In what area do you think that LLMs can shine in `reasoning`. Your answer on the spot and if you elaborate more I would appreciate it.
Thank you for your feedback. I found your thoughts engaging and I broadly agree with you. My aim with this video was to demonstrate how LLM capabilities break down when asked to reason. I believe that what LLMs currently do is not reasoning at all, though I admit I've used that word to describe agent behaviour (for convenience's sake).
I chose chess specifically because I believe it's a good way to visualise this concept.
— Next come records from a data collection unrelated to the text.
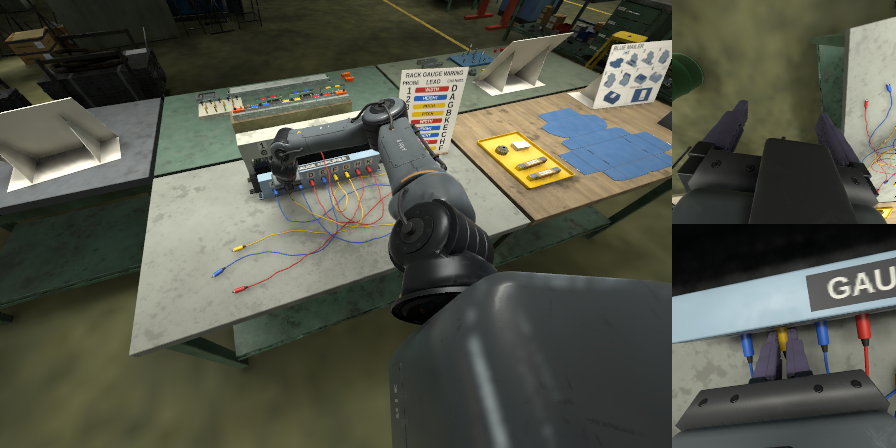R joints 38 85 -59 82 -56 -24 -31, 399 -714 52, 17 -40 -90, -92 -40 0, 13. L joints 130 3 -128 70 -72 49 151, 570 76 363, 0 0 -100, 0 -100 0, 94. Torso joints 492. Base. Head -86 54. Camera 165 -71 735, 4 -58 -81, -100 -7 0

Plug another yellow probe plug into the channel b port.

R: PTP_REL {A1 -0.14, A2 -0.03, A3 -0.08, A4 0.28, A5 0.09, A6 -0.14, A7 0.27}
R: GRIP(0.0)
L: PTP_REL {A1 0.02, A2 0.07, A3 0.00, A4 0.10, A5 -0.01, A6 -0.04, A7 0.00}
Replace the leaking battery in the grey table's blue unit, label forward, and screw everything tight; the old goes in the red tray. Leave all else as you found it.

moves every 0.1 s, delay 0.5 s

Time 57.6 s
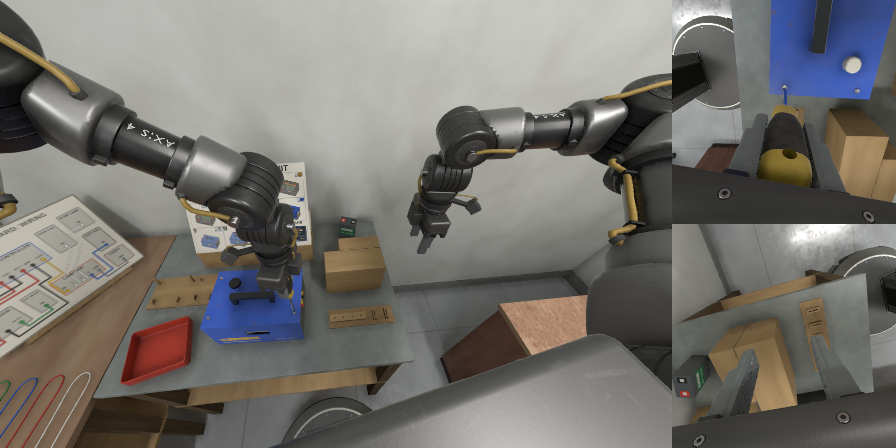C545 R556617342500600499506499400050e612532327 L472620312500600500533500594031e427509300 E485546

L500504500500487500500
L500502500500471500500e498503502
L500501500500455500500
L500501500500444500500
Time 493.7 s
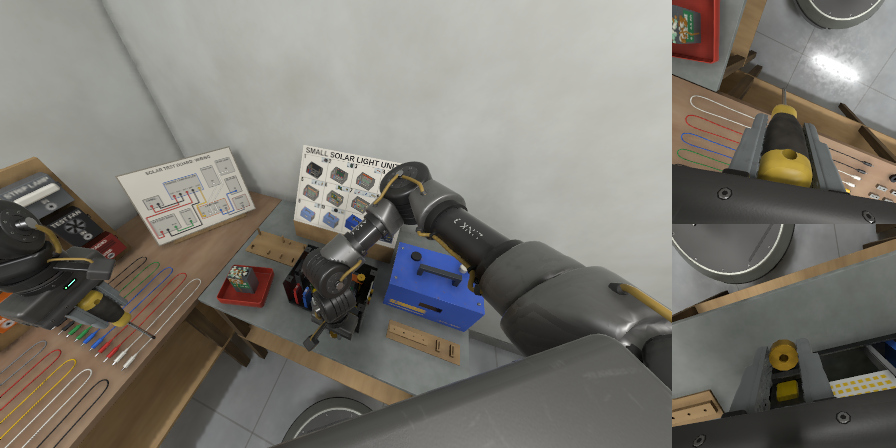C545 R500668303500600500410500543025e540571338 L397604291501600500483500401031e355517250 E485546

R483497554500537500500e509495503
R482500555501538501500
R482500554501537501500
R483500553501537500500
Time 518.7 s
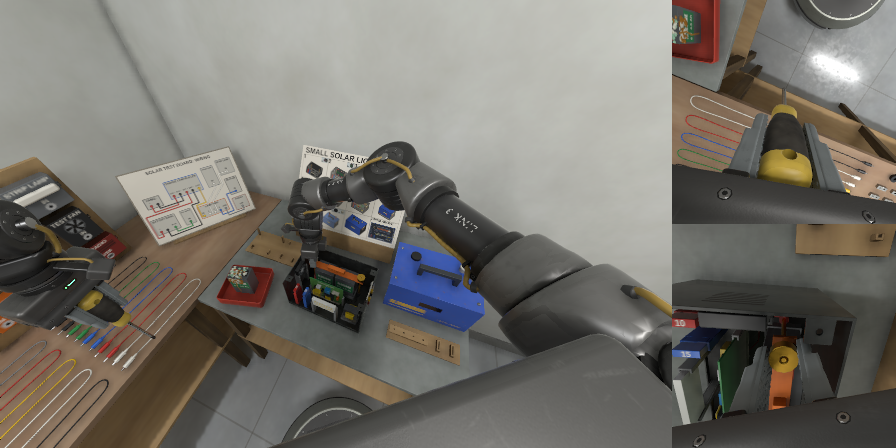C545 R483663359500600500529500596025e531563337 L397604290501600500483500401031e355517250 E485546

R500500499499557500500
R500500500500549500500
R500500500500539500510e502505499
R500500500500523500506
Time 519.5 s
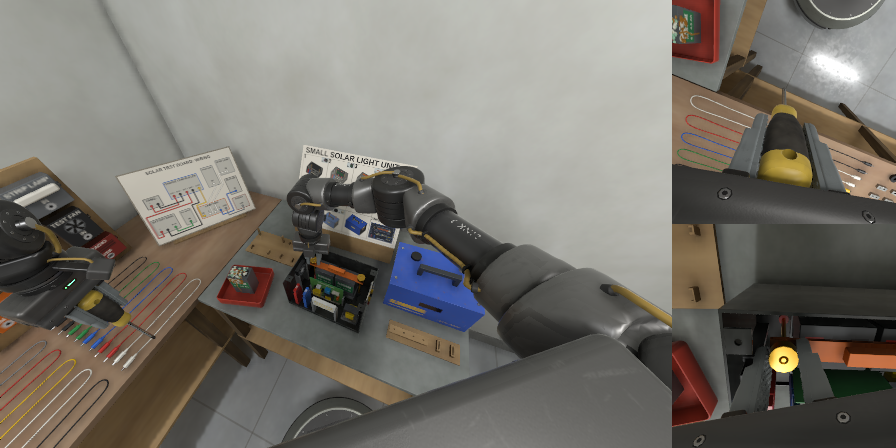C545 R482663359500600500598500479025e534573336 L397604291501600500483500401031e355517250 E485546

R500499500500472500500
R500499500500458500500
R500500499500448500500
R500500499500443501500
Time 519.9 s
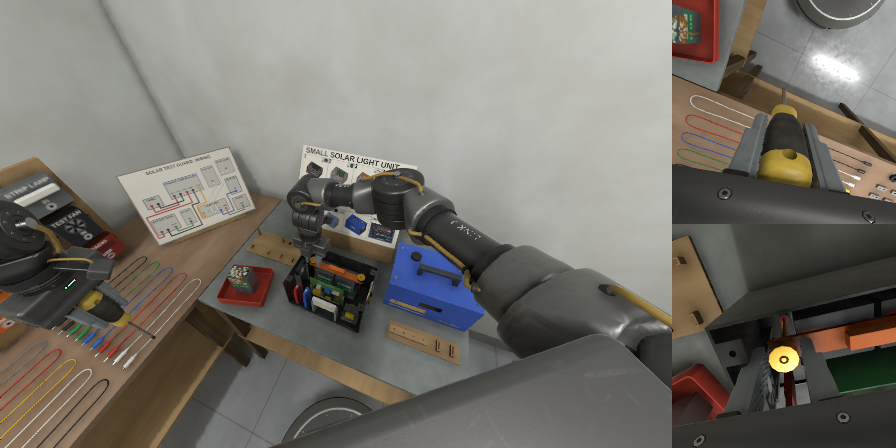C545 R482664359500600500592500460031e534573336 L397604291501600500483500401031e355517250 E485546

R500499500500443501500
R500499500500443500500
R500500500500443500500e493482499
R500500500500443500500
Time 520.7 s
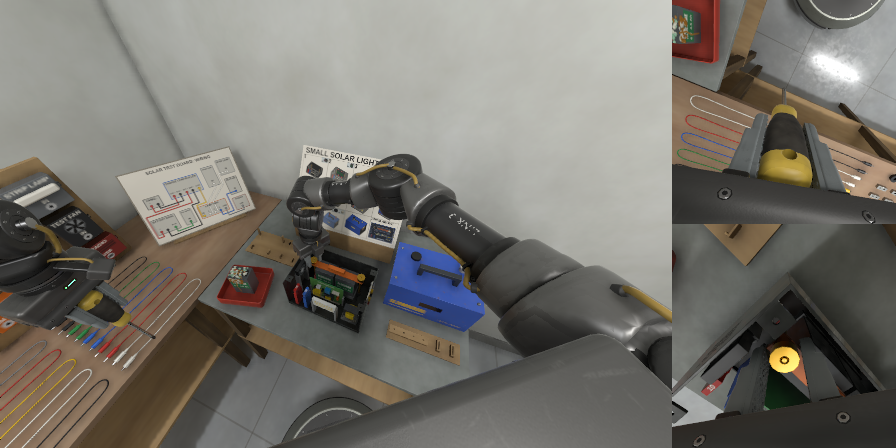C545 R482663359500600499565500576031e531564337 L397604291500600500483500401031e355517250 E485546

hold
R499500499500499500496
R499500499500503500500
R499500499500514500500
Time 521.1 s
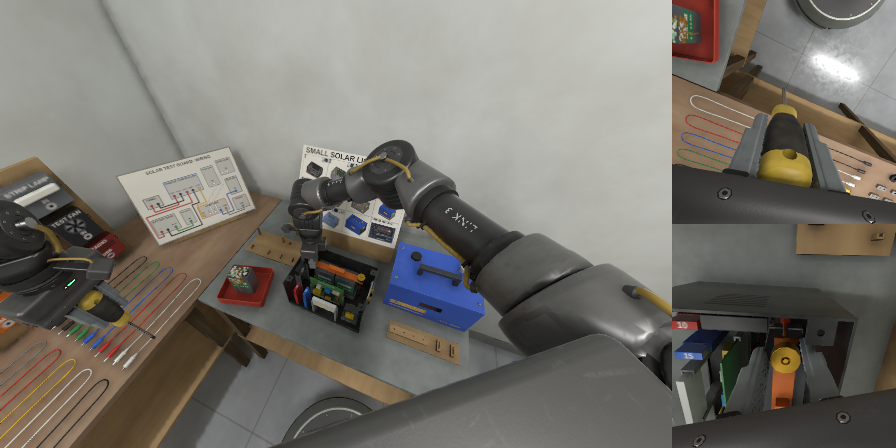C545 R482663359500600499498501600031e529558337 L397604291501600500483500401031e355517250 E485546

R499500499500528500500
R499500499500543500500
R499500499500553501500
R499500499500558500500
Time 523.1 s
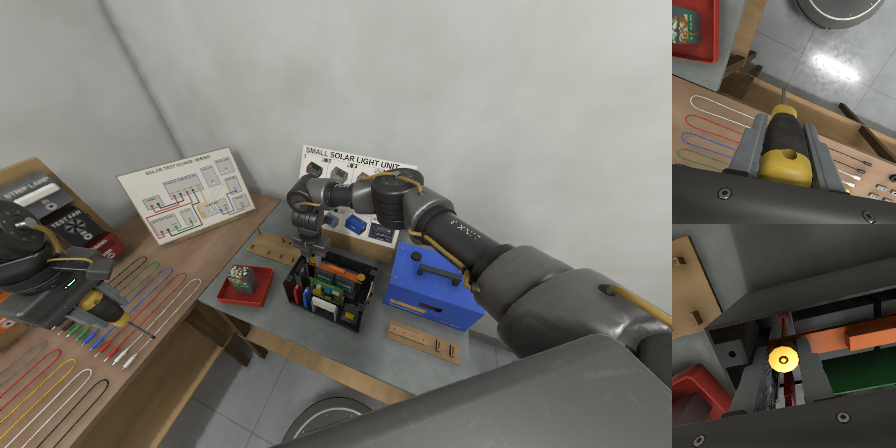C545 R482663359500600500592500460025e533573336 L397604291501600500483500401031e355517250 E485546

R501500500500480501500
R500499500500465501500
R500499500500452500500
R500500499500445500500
The chess boards displayed alongside the agent's "reasoning" trace demonstrates this quite well.
The game complexity of chess is so vast that we know many chess scenarios simply don't exist in the training data. If LLMs truly "understood" the chess scenarios they had been trained on, that understanding could be transferred to new board states. LLMs attempt this by predicting the next token based on what they've already encountered, as you quite rightly pointed out, this next-token prediction isn't sufficient to play chess competently.
I find your point about infinite context interesting, but I still believe it wouldn't "know" the best move to make even if it could walk through all chess scenarios from a given board state. Generating a set of possible moves is obviously within an LLM's capabilities, but knowing which is the best of that set would require an understanding of how each move brings you closer to the goal of checkmate. This isn't something that autoregressive next-token prediction is well-suited for. Then again, if all possible outcomes were in the training data, it could predict the best move , but this still isn't reasoning, or is it?
Does the LLM explanation will not be just pure hallucination to justify whatever move that was played ? Should it not reanalyse the board and it’s plan to make it useful ?
I don't think it is capable of this. I tried this with my approach, but I appreciate that my prompting is likely suboptimal.
The end of the video convince me that it would not work because we will just emulate a pseudo search that will never be able to compare with stuff like Monte Carlo tree search
But it was mostly to think what could trigger hallucinations or not
Cool video, especially as someone who really enjoys chess. Obviously, chess is not an LLMs strong suit, but I was surprised just how poorly multiple agents did.
I think the LLMs mainly know the semantic relationships of words and sentences, embeddings etc. Chess is not that, so much.
Its like using a wrench to write a book. Makes no sense. Now compare stockfish to make a financial report by providing it data, then compare it with LLM's.
The aim of the video was to show where the "reasoning" capabilities of LLMs break down.